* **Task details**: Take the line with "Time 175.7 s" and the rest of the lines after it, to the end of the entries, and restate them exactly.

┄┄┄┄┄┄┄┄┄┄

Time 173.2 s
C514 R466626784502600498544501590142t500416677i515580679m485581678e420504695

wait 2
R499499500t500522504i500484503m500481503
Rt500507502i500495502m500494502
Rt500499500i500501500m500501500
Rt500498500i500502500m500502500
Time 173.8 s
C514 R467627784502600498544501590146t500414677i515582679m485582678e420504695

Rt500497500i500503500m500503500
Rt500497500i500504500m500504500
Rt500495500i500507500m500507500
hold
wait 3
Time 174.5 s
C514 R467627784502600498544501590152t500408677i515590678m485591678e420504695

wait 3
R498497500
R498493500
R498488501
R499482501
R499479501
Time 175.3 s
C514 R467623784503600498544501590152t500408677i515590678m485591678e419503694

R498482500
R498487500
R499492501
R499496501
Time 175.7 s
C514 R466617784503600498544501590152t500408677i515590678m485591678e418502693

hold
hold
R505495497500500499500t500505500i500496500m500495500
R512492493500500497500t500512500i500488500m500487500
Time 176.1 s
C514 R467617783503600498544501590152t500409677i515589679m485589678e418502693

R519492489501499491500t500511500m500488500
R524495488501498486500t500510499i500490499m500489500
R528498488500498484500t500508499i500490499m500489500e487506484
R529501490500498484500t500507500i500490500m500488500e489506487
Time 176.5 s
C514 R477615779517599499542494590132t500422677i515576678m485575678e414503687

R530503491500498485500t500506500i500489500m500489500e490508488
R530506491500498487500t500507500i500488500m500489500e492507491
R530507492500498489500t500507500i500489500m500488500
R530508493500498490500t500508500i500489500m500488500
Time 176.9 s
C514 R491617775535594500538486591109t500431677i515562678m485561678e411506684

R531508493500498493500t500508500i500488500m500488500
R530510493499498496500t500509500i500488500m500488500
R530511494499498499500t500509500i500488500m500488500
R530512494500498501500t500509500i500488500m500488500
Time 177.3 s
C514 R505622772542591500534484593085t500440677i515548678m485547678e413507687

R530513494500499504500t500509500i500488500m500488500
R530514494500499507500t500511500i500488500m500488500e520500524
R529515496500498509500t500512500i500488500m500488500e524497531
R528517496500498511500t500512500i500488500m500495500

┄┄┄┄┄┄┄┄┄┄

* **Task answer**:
Time 175.7 s
C514 R466617784503600498544501590152t500408677i515590678m485591678e418502693

hold
hold
R505495497500500499500t500505500i500496500m500495500
R512492493500500497500t500512500i500488500m500487500
Time 176.1 s
C514 R467617783503600498544501590152t500409677i515589679m485589678e418502693

R519492489501499491500t500511500m500488500
R524495488501498486500t500510499i500490499m500489500
R528498488500498484500t500508499i500490499m500489500e487506484
R529501490500498484500t500507500i500490500m500488500e489506487
Time 176.5 s
C514 R477615779517599499542494590132t500422677i515576678m485575678e414503687

R530503491500498485500t500506500i500489500m500489500e490508488
R530506491500498487500t500507500i500488500m500489500e492507491
R530507492500498489500t500507500i500489500m500488500
R530508493500498490500t500508500i500489500m500488500
Time 176.9 s
C514 R491617775535594500538486591109t500431677i515562678m485561678e411506684

R531508493500498493500t500508500i500488500m500488500
R530510493499498496500t500509500i500488500m500488500
R530511494499498499500t500509500i500488500m500488500
R530512494500498501500t500509500i500488500m500488500
Time 177.3 s
C514 R505622772542591500534484593085t500440677i515548678m485547678e413507687

R530513494500499504500t500509500i500488500m500488500
R530514494500499507500t500511500i500488500m500488500e520500524
R529515496500498509500t500512500i500488500m500488500e524497531
R528517496500498511500t500512500i500488500m500495500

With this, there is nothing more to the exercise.